Best Practices for Darcs

What repositories are useful?

Recommendations include keeping copies of your repositories under ~/public_html and on a laptop as well as in your working directory so it's always available; having a project directory, then putting darcs repositories under that for each separate area of work.

When should you branch?

In darcs, each repository is a branch.

You can create a branch anytime you want independent lines of development; on one branch you might work on a bug fix, on another you might work on a feature. Or you might implement different features on different branches, or you might even try implementing the same feature in different ways on different branches. You might want a separate branch for maintenance updates to the "1.0" series, while you work on the "2.0" series elsewhere.

Once you've created a branch, changes are merged back and forth by use of darcs pull and darcs push.

This mail about using darcs in a similar way to CVS might also be helpful.

How to create a branch?

In darcs, every repository that shares common ancestry of patches with another can be considered a branch. Its commands don't talk about branches specifically, but simply about repositories and patches. So the short answer is "use the same commands you would for creating a new repository and moving patches back and forth to it."

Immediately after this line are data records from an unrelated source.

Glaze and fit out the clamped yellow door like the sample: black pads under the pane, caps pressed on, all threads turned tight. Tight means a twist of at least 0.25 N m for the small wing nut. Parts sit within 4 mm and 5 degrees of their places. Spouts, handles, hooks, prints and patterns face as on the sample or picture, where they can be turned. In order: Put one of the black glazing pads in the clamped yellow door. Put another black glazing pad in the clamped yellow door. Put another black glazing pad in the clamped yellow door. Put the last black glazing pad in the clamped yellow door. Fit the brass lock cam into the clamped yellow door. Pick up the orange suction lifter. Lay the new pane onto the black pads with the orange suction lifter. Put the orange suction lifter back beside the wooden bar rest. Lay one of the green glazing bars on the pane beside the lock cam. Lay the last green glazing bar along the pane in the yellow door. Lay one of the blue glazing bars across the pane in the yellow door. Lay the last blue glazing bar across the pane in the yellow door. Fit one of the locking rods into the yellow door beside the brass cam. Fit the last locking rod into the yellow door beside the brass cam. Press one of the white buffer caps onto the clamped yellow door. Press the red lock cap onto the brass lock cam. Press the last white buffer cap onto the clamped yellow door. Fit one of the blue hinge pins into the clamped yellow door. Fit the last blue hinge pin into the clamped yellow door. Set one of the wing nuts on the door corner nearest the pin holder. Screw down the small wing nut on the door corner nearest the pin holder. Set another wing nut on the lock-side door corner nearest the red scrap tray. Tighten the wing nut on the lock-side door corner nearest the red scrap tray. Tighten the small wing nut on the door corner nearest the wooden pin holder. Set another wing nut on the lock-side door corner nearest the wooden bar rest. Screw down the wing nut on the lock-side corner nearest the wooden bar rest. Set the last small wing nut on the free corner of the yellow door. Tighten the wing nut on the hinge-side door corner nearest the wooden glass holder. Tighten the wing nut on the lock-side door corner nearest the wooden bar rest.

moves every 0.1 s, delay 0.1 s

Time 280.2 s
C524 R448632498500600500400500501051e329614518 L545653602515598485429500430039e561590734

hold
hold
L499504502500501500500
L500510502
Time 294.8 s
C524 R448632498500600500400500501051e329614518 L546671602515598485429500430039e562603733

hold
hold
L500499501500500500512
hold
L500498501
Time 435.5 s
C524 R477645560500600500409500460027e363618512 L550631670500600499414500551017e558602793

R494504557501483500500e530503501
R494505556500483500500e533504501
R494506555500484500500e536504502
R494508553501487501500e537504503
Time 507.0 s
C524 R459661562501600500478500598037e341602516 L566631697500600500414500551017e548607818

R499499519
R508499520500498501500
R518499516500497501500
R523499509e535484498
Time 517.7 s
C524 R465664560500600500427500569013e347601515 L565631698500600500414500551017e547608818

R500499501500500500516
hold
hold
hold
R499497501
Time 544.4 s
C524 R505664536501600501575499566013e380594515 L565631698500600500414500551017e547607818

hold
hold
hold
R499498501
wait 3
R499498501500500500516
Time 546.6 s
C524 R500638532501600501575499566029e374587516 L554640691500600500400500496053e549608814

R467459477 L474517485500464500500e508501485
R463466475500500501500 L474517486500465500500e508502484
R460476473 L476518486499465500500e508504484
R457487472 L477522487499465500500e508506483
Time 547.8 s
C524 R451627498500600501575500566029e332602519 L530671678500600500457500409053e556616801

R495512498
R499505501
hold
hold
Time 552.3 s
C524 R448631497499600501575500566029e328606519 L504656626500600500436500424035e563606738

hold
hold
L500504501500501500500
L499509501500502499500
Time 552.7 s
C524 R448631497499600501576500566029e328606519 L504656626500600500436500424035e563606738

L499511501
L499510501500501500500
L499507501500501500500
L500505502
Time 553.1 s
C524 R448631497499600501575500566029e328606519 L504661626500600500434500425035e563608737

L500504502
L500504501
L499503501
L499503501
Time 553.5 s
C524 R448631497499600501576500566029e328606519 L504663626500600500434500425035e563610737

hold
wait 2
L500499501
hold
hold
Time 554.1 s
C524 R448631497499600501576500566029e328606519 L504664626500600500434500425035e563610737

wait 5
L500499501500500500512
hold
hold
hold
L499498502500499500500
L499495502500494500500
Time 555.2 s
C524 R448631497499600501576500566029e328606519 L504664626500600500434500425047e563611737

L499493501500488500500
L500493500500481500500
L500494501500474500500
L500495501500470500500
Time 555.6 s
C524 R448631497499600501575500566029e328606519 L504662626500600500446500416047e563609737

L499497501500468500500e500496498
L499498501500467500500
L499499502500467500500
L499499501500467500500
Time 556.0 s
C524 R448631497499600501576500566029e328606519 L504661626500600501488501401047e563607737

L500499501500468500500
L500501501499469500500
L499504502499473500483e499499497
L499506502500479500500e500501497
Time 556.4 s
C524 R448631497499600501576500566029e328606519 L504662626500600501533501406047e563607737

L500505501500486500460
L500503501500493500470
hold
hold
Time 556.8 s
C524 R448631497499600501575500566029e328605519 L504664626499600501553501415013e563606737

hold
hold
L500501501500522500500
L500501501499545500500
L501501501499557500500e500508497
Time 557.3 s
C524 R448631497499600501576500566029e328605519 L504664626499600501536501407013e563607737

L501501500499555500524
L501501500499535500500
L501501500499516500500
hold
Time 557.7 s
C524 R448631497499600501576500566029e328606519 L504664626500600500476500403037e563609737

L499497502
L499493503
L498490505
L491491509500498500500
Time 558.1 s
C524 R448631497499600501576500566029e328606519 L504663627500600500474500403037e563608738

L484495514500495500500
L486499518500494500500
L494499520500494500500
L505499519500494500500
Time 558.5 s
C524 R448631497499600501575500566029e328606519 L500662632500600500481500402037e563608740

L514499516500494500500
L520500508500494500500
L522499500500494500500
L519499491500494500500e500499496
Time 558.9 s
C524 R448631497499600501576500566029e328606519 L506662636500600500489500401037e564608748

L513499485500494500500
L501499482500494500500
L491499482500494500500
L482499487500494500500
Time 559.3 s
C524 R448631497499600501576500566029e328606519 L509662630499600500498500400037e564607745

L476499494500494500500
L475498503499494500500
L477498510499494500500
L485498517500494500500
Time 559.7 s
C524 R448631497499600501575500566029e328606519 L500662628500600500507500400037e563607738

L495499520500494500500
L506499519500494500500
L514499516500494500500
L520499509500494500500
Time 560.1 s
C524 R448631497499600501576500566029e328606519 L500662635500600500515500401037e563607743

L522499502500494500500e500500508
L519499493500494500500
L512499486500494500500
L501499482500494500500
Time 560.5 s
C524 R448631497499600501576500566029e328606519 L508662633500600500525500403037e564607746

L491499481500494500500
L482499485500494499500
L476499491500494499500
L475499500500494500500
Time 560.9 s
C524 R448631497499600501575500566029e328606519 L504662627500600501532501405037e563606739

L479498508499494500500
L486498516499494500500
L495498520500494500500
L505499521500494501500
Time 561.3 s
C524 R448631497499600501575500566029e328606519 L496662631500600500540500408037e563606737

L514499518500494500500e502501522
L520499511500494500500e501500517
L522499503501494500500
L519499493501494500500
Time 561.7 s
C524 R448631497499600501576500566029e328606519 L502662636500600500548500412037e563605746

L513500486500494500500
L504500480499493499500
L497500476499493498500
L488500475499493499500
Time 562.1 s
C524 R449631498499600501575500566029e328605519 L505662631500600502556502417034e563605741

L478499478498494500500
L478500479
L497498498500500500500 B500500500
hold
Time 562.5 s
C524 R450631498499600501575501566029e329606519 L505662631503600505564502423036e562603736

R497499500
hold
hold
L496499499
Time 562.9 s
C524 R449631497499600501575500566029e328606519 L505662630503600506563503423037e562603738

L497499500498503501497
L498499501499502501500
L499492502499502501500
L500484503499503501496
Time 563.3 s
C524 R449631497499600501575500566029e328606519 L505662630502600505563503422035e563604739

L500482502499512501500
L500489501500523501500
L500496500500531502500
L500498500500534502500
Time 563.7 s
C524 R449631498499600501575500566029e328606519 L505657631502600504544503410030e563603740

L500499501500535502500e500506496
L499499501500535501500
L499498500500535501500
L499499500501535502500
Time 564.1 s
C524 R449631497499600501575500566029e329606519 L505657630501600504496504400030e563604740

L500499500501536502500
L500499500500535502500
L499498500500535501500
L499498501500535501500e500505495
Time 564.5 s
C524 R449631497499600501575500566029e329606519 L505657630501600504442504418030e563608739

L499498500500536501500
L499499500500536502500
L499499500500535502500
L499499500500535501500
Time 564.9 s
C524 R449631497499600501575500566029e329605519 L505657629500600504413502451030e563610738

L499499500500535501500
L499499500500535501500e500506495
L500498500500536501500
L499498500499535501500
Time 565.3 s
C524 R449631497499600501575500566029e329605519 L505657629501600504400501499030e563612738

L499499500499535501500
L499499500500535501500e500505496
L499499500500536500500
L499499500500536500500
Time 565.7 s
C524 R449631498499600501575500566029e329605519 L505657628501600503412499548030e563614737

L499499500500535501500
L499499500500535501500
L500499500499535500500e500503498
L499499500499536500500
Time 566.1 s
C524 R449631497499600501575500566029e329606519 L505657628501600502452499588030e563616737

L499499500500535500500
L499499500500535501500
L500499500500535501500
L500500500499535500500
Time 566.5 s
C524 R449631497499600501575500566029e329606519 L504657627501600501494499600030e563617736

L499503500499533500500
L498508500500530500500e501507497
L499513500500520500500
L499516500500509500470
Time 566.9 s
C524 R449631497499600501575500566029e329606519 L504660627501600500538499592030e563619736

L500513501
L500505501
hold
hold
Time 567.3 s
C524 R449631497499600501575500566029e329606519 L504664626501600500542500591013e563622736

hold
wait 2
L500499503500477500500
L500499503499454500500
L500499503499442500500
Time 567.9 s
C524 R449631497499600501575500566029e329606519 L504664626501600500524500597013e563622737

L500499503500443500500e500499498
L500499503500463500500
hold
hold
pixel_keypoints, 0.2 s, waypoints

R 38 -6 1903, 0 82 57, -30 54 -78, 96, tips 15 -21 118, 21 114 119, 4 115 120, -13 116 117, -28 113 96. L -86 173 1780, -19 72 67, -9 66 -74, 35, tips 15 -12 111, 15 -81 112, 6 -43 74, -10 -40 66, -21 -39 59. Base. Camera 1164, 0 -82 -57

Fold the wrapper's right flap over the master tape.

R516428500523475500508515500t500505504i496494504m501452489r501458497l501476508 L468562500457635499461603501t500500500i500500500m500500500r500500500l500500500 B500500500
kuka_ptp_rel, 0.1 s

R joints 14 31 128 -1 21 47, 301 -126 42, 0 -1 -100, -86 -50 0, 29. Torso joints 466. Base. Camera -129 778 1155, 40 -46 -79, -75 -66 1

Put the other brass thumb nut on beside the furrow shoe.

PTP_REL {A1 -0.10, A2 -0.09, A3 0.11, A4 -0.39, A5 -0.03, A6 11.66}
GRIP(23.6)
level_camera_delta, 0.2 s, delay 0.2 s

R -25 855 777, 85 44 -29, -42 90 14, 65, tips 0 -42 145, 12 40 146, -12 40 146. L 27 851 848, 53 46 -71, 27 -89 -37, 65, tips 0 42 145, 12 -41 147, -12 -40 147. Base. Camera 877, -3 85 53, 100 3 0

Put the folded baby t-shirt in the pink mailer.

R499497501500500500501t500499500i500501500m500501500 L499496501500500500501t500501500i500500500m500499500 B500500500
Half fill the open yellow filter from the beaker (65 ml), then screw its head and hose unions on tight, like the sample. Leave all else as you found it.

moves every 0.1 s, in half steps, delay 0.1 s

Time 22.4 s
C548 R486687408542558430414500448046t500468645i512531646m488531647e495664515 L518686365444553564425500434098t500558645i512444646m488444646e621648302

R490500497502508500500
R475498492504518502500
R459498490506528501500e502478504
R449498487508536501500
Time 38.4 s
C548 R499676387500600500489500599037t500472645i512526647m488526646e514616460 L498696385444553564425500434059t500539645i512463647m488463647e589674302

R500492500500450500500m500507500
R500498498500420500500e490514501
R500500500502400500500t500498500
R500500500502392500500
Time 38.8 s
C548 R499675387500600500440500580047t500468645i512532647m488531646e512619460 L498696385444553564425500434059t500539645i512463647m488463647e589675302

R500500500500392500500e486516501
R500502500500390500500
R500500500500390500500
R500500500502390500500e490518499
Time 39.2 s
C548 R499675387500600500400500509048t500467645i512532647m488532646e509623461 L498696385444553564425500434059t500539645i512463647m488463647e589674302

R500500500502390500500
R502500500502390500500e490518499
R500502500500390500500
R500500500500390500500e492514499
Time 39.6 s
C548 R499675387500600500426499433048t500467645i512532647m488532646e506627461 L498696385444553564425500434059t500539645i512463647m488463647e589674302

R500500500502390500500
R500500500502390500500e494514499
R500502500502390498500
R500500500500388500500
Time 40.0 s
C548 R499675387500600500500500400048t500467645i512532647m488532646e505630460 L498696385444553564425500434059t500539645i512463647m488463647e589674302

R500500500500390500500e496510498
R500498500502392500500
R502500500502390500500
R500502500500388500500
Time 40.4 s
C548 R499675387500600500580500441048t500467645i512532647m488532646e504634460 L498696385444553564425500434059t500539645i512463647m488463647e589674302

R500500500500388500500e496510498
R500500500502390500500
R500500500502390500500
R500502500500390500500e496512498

One feature of branches in other source control systems is the ability to save disk space by not totally duplicating the storage of the source between the trunk and its branches. darcs can help with this by creating hard links to branches that exist on the same file system. When creating a new repo on the same file system, darcs get will create hard links. Otherwise, you can use

darcs optimize --relink --sibling /repo/dir

after the fact. But if both branches are pushed to two repositories on another machine, the hard link is not recreated on the new machine. See the docs for those commands for more details.

Besides this, darcs does not do any kind of branch management. Since a repository is exactly one branch, it is not possible for a single "server" repository published at a given URL to contain multiple branches. Discovery of the various branches in a published project must be done by other means.

How should you copy working directories between machines?

If you've recorded all your changes, just use darcs push/pull.

If you have unrecorded changes, you can record them, then push/pull, and then unrecord them on both machines after the synchronisation.

Some people use unison to propagate unrecorded changes between machines. If you do that, make sure that you never copy any of the files under _darcs. You should also make sure that Darcs itself is not accessing the repositories at the same time (Unison is oblivious of the locks that Darcs uses). rsync or cp -a could also be used, with similar caveats. (See, however, the page about unison for some more hints about using Unison with Darcs.)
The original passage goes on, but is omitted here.